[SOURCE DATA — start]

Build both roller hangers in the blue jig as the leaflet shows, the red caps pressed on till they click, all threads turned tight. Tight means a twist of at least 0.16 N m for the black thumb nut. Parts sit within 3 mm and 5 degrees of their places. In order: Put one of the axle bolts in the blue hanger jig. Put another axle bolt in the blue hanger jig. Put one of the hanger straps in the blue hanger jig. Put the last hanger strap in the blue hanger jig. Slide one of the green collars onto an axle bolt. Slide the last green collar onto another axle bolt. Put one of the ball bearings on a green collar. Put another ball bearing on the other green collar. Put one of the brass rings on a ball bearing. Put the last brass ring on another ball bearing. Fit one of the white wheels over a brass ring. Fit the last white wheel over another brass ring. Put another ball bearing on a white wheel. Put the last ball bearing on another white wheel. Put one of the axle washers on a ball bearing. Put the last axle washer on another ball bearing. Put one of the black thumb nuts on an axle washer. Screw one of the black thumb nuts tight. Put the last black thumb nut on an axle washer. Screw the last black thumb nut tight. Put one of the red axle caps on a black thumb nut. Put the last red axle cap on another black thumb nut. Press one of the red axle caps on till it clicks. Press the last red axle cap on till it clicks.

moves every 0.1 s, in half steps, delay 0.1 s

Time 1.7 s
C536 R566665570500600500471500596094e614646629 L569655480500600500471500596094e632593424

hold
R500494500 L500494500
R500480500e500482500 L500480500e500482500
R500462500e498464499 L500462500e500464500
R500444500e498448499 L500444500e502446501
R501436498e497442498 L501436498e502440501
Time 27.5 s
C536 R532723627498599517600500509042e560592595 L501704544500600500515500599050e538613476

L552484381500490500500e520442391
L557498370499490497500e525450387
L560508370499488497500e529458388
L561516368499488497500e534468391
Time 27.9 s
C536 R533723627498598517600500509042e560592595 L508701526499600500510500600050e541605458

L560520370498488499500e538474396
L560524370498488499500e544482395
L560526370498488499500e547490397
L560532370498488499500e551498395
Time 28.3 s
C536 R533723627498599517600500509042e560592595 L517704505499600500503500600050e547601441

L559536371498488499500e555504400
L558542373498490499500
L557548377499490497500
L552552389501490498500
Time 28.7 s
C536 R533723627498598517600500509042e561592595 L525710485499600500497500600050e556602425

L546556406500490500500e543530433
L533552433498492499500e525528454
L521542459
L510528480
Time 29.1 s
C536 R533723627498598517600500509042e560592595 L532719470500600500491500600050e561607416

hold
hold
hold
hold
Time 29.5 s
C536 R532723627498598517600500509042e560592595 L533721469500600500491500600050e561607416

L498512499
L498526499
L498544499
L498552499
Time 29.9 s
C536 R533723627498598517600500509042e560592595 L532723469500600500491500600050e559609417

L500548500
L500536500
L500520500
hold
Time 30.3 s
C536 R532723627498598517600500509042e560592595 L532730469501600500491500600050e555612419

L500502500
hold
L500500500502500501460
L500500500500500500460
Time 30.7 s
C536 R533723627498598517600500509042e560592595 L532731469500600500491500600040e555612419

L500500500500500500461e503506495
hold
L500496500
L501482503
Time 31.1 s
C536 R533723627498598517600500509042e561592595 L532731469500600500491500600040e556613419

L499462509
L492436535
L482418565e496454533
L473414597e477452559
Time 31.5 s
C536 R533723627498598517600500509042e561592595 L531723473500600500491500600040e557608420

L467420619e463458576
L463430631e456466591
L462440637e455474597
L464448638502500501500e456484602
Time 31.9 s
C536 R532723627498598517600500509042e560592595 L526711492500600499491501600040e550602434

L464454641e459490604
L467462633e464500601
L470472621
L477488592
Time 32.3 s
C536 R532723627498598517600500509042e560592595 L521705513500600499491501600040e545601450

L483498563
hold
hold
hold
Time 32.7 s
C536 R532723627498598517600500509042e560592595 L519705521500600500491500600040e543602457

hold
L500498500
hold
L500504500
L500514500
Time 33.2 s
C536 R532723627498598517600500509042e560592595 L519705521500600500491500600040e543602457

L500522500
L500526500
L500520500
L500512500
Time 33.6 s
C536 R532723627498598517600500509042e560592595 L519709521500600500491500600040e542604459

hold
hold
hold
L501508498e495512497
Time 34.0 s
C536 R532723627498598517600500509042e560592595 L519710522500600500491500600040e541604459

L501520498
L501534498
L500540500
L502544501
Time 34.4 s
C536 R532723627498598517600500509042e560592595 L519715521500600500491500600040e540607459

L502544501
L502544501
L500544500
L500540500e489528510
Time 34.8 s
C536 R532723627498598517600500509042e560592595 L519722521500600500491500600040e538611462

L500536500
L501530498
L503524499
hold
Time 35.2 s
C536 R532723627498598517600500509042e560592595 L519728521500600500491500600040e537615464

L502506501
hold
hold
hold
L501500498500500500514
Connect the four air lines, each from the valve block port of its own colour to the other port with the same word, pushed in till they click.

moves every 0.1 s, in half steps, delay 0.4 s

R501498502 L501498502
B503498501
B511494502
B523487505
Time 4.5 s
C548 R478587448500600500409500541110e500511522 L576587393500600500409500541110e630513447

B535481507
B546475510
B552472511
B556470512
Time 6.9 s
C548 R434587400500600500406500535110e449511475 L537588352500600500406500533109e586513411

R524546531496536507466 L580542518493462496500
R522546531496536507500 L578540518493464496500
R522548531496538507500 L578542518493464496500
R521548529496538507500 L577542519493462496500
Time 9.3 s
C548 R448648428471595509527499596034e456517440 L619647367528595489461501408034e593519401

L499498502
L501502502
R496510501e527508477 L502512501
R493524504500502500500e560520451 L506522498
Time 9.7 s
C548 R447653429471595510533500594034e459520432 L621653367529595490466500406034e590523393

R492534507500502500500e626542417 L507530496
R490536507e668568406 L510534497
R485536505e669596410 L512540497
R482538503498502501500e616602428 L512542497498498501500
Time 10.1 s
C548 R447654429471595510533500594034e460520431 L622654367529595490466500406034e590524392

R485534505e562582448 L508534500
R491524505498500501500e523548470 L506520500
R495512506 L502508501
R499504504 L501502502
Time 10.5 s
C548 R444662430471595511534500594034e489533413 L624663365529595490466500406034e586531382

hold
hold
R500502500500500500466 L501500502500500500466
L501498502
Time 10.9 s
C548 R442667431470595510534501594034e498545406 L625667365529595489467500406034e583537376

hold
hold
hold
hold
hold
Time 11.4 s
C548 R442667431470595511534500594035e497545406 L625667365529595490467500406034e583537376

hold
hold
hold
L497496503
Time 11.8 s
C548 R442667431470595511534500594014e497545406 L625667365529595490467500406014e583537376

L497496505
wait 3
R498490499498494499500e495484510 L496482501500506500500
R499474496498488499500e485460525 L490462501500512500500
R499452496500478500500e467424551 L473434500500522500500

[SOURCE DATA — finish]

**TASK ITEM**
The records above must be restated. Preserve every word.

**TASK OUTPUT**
Build both roller hangers in the blue jig as the leaflet shows, the red caps pressed on till they click, all threads turned tight. Tight means a twist of at least 0.16 N m for the black thumb nut. Parts sit within 3 mm and 5 degrees of their places. In order: Put one of the axle bolts in the blue hanger jig. Put another axle bolt in the blue hanger jig. Put one of the hanger straps in the blue hanger jig. Put the last hanger strap in the blue hanger jig. Slide one of the green collars onto an axle bolt. Slide the last green collar onto another axle bolt. Put one of the ball bearings on a green collar. Put another ball bearing on the other green collar. Put one of the brass rings on a ball bearing. Put the last brass ring on another ball bearing. Fit one of the white wheels over a brass ring. Fit the last white wheel over another brass ring. Put another ball bearing on a white wheel. Put the last ball bearing on another white wheel. Put one of the axle washers on a ball bearing. Put the last axle washer on another ball bearing. Put one of the black thumb nuts on an axle washer. Screw one of the black thumb nuts tight. Put the last black thumb nut on an axle washer. Screw the last black thumb nut tight. Put one of the red axle caps on a black thumb nut. Put the last red axle cap on another black thumb nut. Press one of the red axle caps on till it clicks. Press the last red axle cap on till it clicks.

moves every 0.1 s, in half steps, delay 0.1 s

Time 1.7 s
C536 R566665570500600500471500596094e614646629 L569655480500600500471500596094e632593424

hold
R500494500 L500494500
R500480500e500482500 L500480500e500482500
R500462500e498464499 L500462500e500464500
R500444500e498448499 L500444500e502446501
R501436498e497442498 L501436498e502440501
Time 27.5 s
C536 R532723627498599517600500509042e560592595 L501704544500600500515500599050e538613476

L552484381500490500500e520442391
L557498370499490497500e525450387
L560508370499488497500e529458388
L561516368499488497500e534468391
Time 27.9 s
C536 R533723627498598517600500509042e560592595 L508701526499600500510500600050e541605458

L560520370498488499500e538474396
L560524370498488499500e544482395
L560526370498488499500e547490397
L560532370498488499500e551498395
Time 28.3 s
C536 R533723627498599517600500509042e560592595 L517704505499600500503500600050e547601441

L559536371498488499500e555504400
L558542373498490499500
L557548377499490497500
L552552389501490498500
Time 28.7 s
C536 R533723627498598517600500509042e561592595 L525710485499600500497500600050e556602425

L546556406500490500500e543530433
L533552433498492499500e525528454
L521542459
L510528480
Time 29.1 s
C536 R533723627498598517600500509042e560592595 L532719470500600500491500600050e561607416

hold
hold
hold
hold
Time 29.5 s
C536 R532723627498598517600500509042e560592595 L533721469500600500491500600050e561607416

L498512499
L498526499
L498544499
L498552499
Time 29.9 s
C536 R533723627498598517600500509042e560592595 L532723469500600500491500600050e559609417

L500548500
L500536500
L500520500
hold
Time 30.3 s
C536 R532723627498598517600500509042e560592595 L532730469501600500491500600050e555612419

L500502500
hold
L500500500502500501460
L500500500500500500460
Time 30.7 s
C536 R533723627498598517600500509042e560592595 L532731469500600500491500600040e555612419

L500500500500500500461e503506495
hold
L500496500
L501482503
Time 31.1 s
C536 R533723627498598517600500509042e561592595 L532731469500600500491500600040e556613419

L499462509
L492436535
L482418565e496454533
L473414597e477452559
Time 31.5 s
C536 R533723627498598517600500509042e561592595 L531723473500600500491500600040e557608420

L467420619e463458576
L463430631e456466591
L462440637e455474597
L464448638502500501500e456484602
Time 31.9 s
C536 R532723627498598517600500509042e560592595 L526711492500600499491501600040e550602434

L464454641e459490604
L467462633e464500601
L470472621
L477488592
Time 32.3 s
C536 R532723627498598517600500509042e560592595 L521705513500600499491501600040e545601450

L483498563
hold
hold
hold
Time 32.7 s
C536 R532723627498598517600500509042e560592595 L519705521500600500491500600040e543602457

hold
L500498500
hold
L500504500
L500514500
Time 33.2 s
C536 R532723627498598517600500509042e560592595 L519705521500600500491500600040e543602457

L500522500
L500526500
L500520500
L500512500
Time 33.6 s
C536 R532723627498598517600500509042e560592595 L519709521500600500491500600040e542604459

hold
hold
hold
L501508498e495512497
Time 34.0 s
C536 R532723627498598517600500509042e560592595 L519710522500600500491500600040e541604459

L501520498
L501534498
L500540500
L502544501
Time 34.4 s
C536 R532723627498598517600500509042e560592595 L519715521500600500491500600040e540607459

L502544501
L502544501
L500544500
L500540500e489528510
Time 34.8 s
C536 R532723627498598517600500509042e560592595 L519722521500600500491500600040e538611462

L500536500
L501530498
L503524499
hold
Time 35.2 s
C536 R532723627498598517600500509042e560592595 L519728521500600500491500600040e537615464

L502506501
hold
hold
hold
L501500498500500500514
Connect the four air lines, each from the valve block port of its own colour to the other port with the same word, pushed in till they click.

moves every 0.1 s, in half steps, delay 0.4 s

R501498502 L501498502
B503498501
B511494502
B523487505
Time 4.5 s
C548 R478587448500600500409500541110e500511522 L576587393500600500409500541110e630513447

B535481507
B546475510
B552472511
B556470512
Time 6.9 s
C548 R434587400500600500406500535110e449511475 L537588352500600500406500533109e586513411

R524546531496536507466 L580542518493462496500
R522546531496536507500 L578540518493464496500
R522548531496538507500 L578542518493464496500
R521548529496538507500 L577542519493462496500
Time 9.3 s
C548 R448648428471595509527499596034e456517440 L619647367528595489461501408034e593519401

L499498502
L501502502
R496510501e527508477 L502512501
R493524504500502500500e560520451 L506522498
Time 9.7 s
C548 R447653429471595510533500594034e459520432 L621653367529595490466500406034e590523393

R492534507500502500500e626542417 L507530496
R490536507e668568406 L510534497
R485536505e669596410 L512540497
R482538503498502501500e616602428 L512542497498498501500
Time 10.1 s
C548 R447654429471595510533500594034e460520431 L622654367529595490466500406034e590524392

R485534505e562582448 L508534500
R491524505498500501500e523548470 L506520500
R495512506 L502508501
R499504504 L501502502
Time 10.5 s
C548 R444662430471595511534500594034e489533413 L624663365529595490466500406034e586531382

hold
hold
R500502500500500500466 L501500502500500500466
L501498502
Time 10.9 s
C548 R442667431470595510534501594034e498545406 L625667365529595489467500406034e583537376

hold
hold
hold
hold
hold
Time 11.4 s
C548 R442667431470595511534500594035e497545406 L625667365529595490467500406034e583537376

hold
hold
hold
L497496503
Time 11.8 s
C548 R442667431470595511534500594014e497545406 L625667365529595490467500406014e583537376

L497496505
wait 3
R498490499498494499500e495484510 L496482501500506500500
R499474496498488499500e485460525 L490462501500512500500
R499452496500478500500e467424551 L473434500500522500500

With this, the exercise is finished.